What are Iceberg orders, and how to use them?
Iceberg is an order type that slices orders of larger quantity (or value) into smaller orders, where each small order, or leg, is sent to the exchange only after the previous order is filled. Iceberg order only allows Limit and Stoploss Limit (SL-L) order types. This helps reduce the impact cost while keeping large orders hidden from market-depth bids and offers.

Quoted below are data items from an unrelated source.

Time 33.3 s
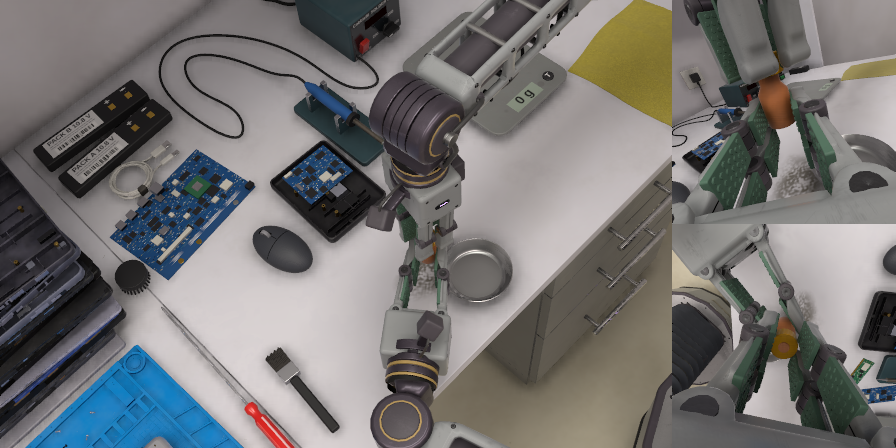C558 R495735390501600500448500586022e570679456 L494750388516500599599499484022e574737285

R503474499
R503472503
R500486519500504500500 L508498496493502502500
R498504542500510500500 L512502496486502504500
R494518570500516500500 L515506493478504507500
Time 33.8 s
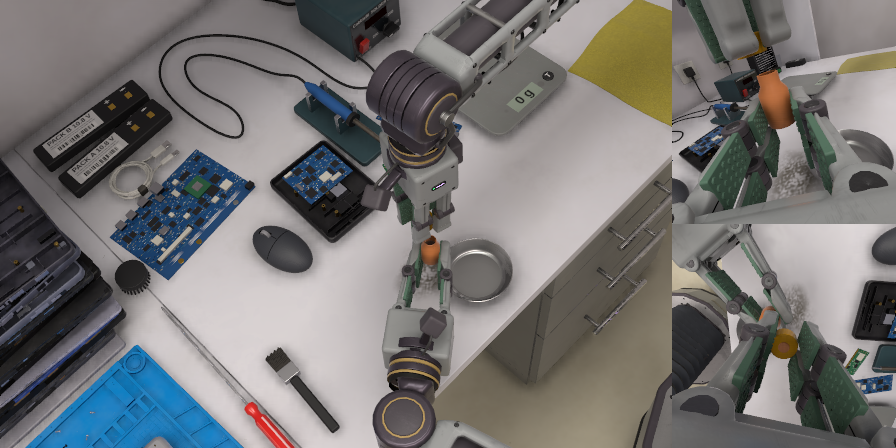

However, limit orders can be used as market orders. When a buy limit order is placed above the current market price, it functions as a market order, offering market protection at the specified limit price. Similarly, when a sell limit order is set below the current market price, it also functions like a market order. During execution, if the market price rises above the limit price for a buy order, some legs of the order may remain pending. Similarly, for a sell order, if the market price drops below the limit price during execution, certain legs may remain pending.
What is impact cost?
Impact cost represents the difference in the actual traded price compared to the instrument's price when the order was placed. For example, if a market order to buy 1000 shares was placed when the stock was trading at ₹100, and if the actual execution price was ₹100.5, this ₹0.5 x 1000 = ₹500 would be the impact cost for the order. Similarly, if a limit order to buy 1000 shares was placed at ₹100 when the stock was trading at ₹100 and later modified to 100.3 to get a fill, 0.3 x 1000 = ₹300 is technically the impact cost.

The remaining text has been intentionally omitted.